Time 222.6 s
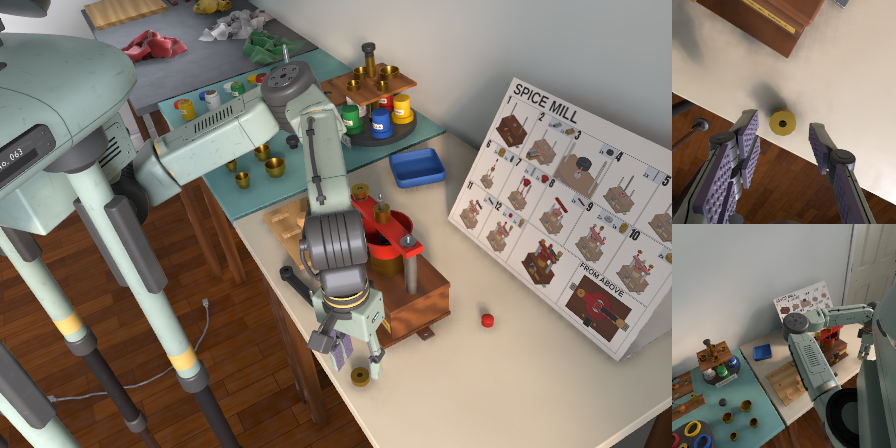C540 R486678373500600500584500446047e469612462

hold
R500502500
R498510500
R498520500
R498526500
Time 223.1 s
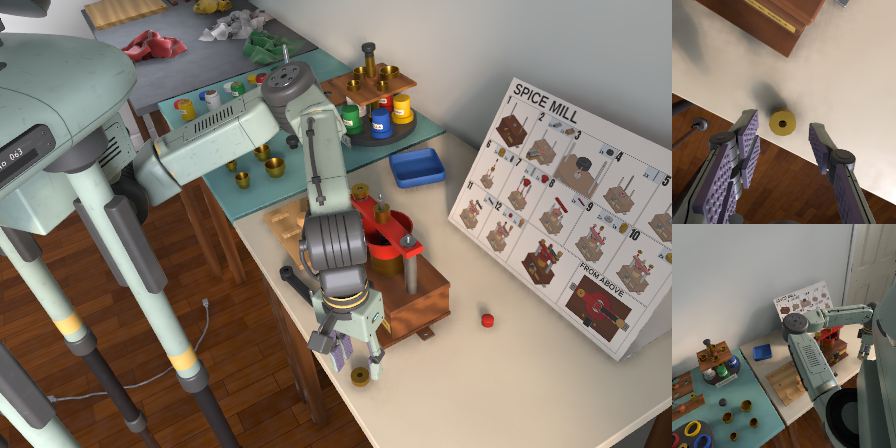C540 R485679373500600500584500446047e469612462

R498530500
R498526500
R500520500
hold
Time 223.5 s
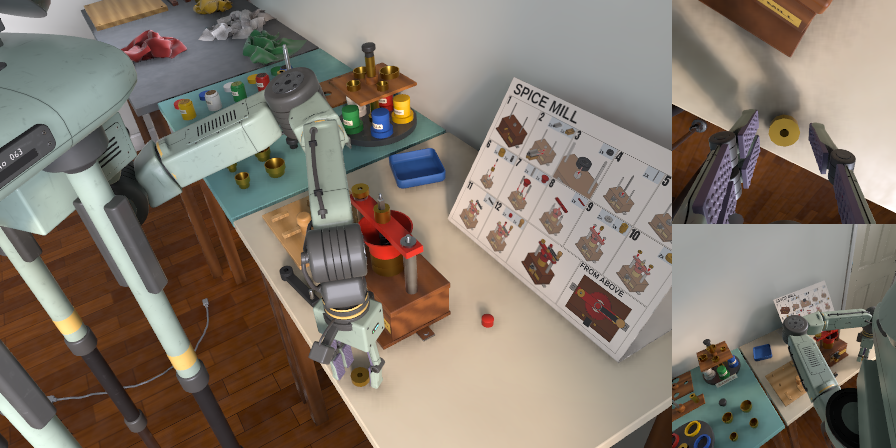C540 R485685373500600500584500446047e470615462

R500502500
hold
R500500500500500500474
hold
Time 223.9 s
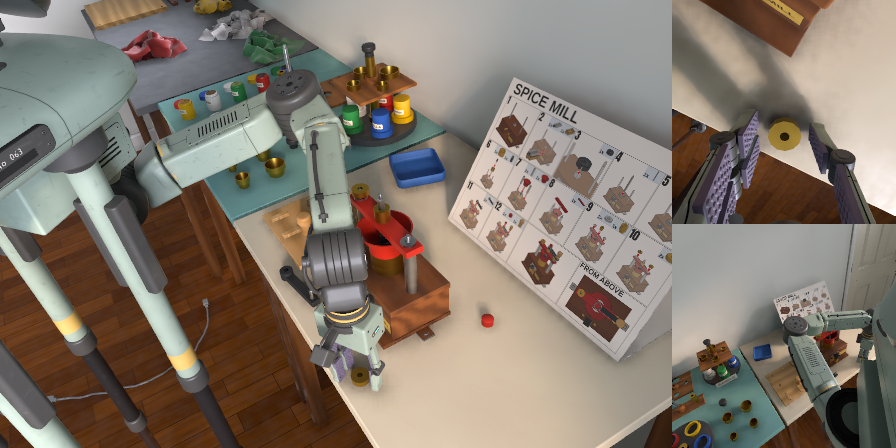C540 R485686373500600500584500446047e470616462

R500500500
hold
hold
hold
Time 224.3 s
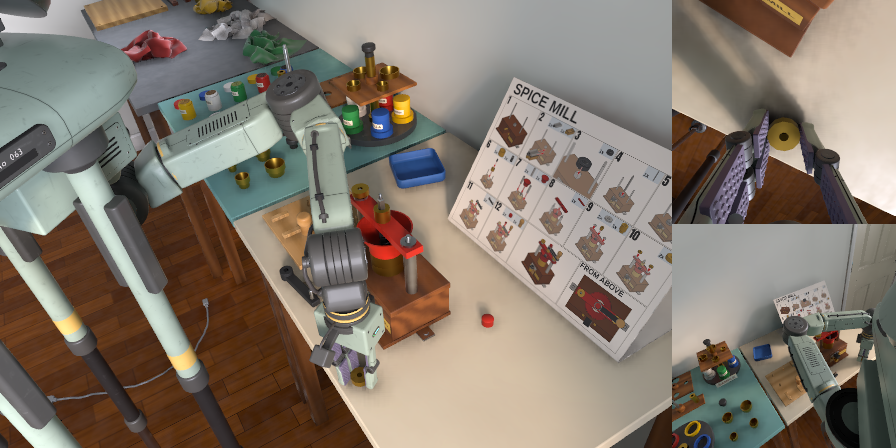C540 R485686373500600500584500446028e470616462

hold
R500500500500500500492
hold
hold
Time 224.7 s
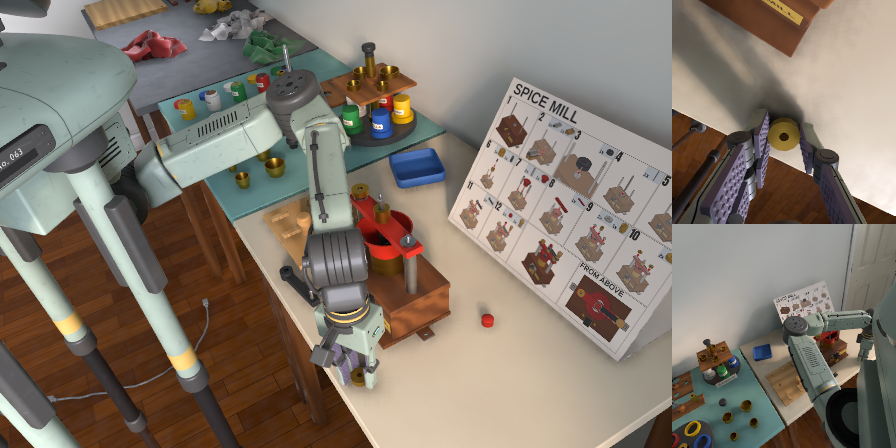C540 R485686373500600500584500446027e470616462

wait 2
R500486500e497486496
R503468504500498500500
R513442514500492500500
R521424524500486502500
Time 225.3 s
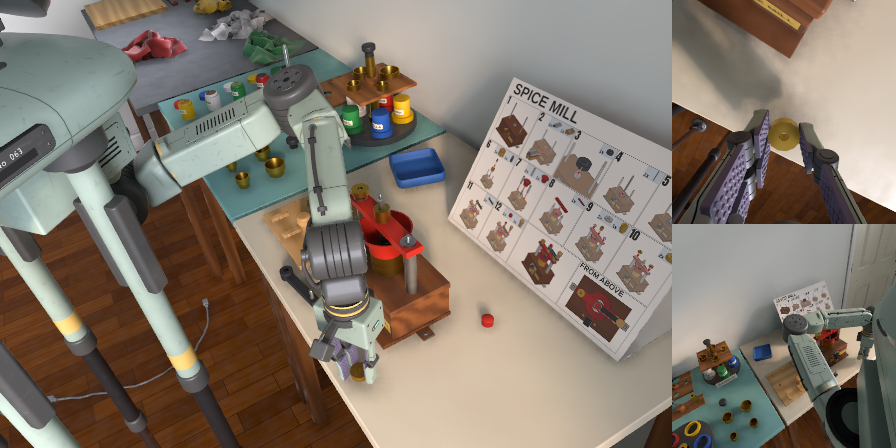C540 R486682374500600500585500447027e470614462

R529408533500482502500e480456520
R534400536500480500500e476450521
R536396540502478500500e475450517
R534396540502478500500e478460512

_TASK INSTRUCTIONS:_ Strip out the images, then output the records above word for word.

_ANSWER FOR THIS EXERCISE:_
Time 222.6 s
C540 R486678373500600500584500446047e469612462

hold
R500502500
R498510500
R498520500
R498526500
Time 223.1 s
C540 R485679373500600500584500446047e469612462

R498530500
R498526500
R500520500
hold
Time 223.5 s
C540 R485685373500600500584500446047e470615462

R500502500
hold
R500500500500500500474
hold
Time 223.9 s
C540 R485686373500600500584500446047e470616462

R500500500
hold
hold
hold
Time 224.3 s
C540 R485686373500600500584500446028e470616462

hold
R500500500500500500492
hold
hold
Time 224.7 s
C540 R485686373500600500584500446027e470616462

wait 2
R500486500e497486496
R503468504500498500500
R513442514500492500500
R521424524500486502500
Time 225.3 s
C540 R486682374500600500585500447027e470614462

R529408533500482502500e480456520
R534400536500480500500e476450521
R536396540502478500500e475450517
R534396540502478500500e478460512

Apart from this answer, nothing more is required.